E honrando o horror gótico clássico, a produção não se apoia nos fantasmas como centro da trama, eles apenas estão lá. Mesmo sem esconder o teor sobrenatural, o filme tem tempo para contextualizar todos os personagens, apresentar belas cenas de valsa ao som de piano, quando repentinamente um personagem importante tem o crânio rachado até a morte por um humano misterioso. Cada mínimo detalhe é importante para o roteiro do próprio diretor ao lado de Matthew Robbins (que havia trabalhado anteriormente com ele em “Mutação”, 1997) para manter o clima sombrio no ar, desde o anel de noivado pertencente a Sir Thomas Sharpe ao sangue jorrado na neve em frente à sua mansão.

Direção de arte primorosa

Destaque para a primorosa direção de arte e figurinos, destino da maior parte do modesto orçamento de U$ 55 milhões, que têm grande potencial para emplacar indicações nas premiações de 2016. Sempre optando por tons fortes, é notório o contraste do vestidos amarelo ou azul claro da deslocada Edith Cushing perante o vermelho e preto dominantes da mansão e dos demais personagens (o que inclui o exótico visual dos fantasmas). A própria casa tem extrema importância no papel de agente de mistério, com escadas intermináveis, quadros de mulheres da parede (seriam ex-esposas de Thomas Sharpe?), quartos secretos com banheiras de sangue, etc. Coincidência ou não, o mestre do terror Stephen King (autor de “O Iluminado”, levado às telas em 1980 por Stanley Kubrick, outra história sobre uma casa perturbadora) rasgou elogios à produção.

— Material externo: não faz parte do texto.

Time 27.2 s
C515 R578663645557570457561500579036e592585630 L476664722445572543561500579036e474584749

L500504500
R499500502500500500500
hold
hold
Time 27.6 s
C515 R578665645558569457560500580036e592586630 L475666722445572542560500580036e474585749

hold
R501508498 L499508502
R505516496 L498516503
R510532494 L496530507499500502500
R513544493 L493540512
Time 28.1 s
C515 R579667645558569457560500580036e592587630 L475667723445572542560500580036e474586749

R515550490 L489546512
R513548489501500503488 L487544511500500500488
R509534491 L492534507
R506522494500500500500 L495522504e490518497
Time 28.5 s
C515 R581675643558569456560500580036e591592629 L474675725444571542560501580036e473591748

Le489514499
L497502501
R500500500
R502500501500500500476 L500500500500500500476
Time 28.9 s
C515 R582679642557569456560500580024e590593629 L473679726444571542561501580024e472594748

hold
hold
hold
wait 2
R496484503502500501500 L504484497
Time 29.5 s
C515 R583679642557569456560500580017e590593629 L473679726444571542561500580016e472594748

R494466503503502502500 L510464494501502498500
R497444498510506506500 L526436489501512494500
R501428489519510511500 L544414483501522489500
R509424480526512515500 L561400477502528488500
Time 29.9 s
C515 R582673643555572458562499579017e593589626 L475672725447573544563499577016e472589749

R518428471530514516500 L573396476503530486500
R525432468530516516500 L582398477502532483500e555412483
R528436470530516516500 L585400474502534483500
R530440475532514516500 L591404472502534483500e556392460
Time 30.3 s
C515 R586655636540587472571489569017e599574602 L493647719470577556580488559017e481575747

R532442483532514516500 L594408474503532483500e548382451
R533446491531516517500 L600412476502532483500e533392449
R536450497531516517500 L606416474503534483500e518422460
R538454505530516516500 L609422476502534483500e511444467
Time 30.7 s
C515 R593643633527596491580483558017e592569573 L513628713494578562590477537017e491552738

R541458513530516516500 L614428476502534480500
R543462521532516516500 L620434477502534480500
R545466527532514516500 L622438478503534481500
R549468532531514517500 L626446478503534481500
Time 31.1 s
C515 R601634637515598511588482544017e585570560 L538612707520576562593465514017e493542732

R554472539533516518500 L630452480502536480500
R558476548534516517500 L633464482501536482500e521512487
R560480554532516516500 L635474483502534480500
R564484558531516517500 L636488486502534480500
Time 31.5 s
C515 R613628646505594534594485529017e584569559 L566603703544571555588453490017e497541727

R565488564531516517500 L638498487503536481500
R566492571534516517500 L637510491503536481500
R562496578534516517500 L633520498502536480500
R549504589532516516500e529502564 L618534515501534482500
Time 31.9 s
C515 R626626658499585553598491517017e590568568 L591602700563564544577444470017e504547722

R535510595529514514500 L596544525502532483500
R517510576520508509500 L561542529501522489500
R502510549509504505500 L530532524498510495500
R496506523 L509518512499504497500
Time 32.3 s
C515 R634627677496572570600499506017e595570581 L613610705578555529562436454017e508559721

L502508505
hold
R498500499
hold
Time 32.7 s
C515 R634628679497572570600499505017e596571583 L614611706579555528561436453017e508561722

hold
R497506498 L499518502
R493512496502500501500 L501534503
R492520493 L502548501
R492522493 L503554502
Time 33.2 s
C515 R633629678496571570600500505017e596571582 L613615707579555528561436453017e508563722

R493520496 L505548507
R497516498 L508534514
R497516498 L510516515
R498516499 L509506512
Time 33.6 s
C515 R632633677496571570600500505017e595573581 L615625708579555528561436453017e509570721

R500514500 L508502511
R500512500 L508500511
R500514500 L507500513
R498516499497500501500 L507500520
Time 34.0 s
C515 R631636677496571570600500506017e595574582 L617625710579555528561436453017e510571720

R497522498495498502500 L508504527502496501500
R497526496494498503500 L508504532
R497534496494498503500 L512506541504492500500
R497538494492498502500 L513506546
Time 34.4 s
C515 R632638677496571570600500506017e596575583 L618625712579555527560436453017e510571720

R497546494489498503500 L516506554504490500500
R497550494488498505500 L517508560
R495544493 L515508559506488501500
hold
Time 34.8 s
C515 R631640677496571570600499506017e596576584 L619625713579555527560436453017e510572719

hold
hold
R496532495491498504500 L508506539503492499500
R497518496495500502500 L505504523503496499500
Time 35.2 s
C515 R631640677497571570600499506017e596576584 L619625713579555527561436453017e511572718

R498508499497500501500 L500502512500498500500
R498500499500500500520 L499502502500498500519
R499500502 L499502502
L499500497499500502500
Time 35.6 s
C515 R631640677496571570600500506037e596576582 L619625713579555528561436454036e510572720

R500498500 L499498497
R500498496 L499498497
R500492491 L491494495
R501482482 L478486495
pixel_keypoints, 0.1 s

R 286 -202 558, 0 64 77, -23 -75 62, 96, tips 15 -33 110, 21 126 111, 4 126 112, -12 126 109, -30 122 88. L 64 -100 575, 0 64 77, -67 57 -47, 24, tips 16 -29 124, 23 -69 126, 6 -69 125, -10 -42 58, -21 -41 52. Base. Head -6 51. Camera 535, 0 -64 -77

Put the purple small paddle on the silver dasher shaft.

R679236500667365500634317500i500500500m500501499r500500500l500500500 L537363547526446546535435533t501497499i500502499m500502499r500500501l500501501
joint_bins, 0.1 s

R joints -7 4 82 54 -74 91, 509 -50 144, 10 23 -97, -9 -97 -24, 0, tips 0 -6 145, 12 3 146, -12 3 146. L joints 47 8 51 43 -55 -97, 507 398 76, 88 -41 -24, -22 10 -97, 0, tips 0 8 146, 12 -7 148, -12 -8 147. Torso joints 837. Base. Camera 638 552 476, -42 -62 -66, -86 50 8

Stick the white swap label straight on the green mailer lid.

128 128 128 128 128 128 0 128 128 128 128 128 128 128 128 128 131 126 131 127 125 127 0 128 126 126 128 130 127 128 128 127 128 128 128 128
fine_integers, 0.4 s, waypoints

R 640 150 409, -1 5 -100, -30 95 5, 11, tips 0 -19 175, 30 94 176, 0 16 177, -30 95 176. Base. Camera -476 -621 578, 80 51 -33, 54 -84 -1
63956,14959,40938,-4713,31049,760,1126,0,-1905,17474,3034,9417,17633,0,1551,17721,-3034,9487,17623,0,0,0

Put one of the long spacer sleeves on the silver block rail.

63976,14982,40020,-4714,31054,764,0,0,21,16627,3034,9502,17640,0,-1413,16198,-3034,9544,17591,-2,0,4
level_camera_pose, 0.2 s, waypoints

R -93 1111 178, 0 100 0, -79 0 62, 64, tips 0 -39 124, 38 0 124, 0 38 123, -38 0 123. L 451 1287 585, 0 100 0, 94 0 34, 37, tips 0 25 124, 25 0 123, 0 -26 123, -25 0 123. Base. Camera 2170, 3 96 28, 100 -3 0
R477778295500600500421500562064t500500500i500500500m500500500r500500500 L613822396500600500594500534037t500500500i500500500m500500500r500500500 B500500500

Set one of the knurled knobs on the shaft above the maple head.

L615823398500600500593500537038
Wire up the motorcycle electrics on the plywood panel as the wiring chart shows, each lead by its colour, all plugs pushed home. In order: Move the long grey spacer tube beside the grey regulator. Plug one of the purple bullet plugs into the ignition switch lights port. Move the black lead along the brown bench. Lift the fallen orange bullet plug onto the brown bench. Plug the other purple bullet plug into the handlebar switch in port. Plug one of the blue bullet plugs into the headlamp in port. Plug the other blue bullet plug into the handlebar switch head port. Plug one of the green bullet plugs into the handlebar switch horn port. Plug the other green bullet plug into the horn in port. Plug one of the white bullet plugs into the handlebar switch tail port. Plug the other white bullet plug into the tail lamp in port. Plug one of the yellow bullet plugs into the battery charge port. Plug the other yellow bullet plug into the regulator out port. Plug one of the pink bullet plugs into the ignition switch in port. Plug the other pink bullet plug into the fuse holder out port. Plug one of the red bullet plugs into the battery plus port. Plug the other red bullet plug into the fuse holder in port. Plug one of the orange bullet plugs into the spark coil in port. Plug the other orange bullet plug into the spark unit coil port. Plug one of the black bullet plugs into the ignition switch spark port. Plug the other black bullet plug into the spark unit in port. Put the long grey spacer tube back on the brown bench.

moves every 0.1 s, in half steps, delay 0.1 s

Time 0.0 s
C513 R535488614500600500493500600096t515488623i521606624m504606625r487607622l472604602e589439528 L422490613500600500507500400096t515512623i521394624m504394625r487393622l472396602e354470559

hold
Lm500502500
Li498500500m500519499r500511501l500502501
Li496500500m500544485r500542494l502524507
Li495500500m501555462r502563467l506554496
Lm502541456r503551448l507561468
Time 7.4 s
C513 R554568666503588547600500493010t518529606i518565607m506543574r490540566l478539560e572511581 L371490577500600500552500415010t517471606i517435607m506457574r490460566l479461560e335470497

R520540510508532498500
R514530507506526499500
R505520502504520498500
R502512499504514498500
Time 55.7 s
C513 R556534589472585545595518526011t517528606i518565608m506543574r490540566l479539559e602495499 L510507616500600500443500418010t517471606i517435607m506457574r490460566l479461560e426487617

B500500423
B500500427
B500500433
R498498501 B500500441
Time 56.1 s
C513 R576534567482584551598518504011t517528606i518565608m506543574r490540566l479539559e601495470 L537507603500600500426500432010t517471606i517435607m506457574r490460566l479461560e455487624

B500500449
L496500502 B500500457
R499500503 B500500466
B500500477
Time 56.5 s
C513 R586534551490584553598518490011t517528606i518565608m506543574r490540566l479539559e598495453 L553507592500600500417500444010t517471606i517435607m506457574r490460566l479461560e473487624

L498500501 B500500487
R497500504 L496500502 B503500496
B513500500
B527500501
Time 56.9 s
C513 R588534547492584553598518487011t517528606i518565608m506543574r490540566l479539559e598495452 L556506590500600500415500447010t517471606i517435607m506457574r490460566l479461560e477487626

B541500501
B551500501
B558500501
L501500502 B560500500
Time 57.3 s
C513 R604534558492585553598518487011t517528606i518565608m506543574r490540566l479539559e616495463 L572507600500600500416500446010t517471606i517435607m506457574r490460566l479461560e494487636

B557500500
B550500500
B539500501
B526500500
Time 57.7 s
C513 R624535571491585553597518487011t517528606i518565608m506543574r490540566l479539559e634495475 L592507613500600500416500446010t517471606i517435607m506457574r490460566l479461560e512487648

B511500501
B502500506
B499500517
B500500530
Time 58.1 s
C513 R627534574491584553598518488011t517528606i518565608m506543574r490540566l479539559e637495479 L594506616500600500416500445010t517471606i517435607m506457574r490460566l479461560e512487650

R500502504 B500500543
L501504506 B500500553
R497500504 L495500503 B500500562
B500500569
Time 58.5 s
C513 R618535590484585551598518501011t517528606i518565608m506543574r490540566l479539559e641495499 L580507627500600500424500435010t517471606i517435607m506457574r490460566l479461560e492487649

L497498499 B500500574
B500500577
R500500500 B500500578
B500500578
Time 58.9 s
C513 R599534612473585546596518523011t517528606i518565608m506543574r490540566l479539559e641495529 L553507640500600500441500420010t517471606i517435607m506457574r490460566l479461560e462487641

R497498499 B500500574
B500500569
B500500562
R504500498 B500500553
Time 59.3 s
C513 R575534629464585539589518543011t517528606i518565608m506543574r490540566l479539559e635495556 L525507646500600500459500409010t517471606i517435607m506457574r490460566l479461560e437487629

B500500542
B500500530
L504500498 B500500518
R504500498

Trio protagonista em destaque

No fim das contas, a trama se trata de um triângulo amoroso em que desde o início sabemos que há algo de errado circulando. E o trio de protagonistas tem grande responsabilidade pelo mérito da produção. Mia Wasikowska, que tem acertado nas escolhas da carreira e se desprendido do papel de “Alice no País das Maravilhas” (2010), evita que Edith Cushing se torne uma vítima inocente, se mostrando uma mulher com personalidade que está sempre desconfiada com o que se passa ao seu redor, ao mesmo tempo em que não teme ao se entregar na cama para o homem que ama. O sempre ótimo Tom Hiddleston está perfeito como o misterioso Sir Thomas Sharpe, pois, por mais óbvio que ele esconda segredos obscuros, sempre transparece algum ar de bondade em sua alma.

Jessica Chastain, apesar de balançar às vezes no sotaque britânico, rouba a cena sempre que Lucille Sharpe aparece, de modo a transparecer ser sempre ela a verdadeira ameaça do filme e a figura manipuladora de Sir Thomas Sharpe. Completando o elenco, Charlie Hunnan (que havia trabalhado com Del Toro em “Círculo de Fogo”, 2013) tem bom desempenho fazendo do Dr.Alan McMichael um projeto de herói, mas com ar bobalhão que acaba ficando suscetível às situações em que presencia (alguém bem semelhante a Jonathan Harker, vivido por Keanu Reeves em “Drácula de Bram Stoker”, 1992).

Não surpreende…mas funciona

A falha de “A Colina Escarlate” está, ironicamente, na previsibilidade. Em meio a tanto mistério, não há nenhuma grande surpresa que não possa ser prevista com metade da projeção e as tentativas de sustos em nada influem no resultado final. O que prevalece mesmo é a ousadia estética e visual de Guillermo Del Toro que, em pleno 2015, apresenta uma visão vanguardista do terror. Enquanto “Hellboy 3” e “Círculo de Fogo 2” não passam de projetos indefinidos, ele continua a nos presentear de diferentes maneiras.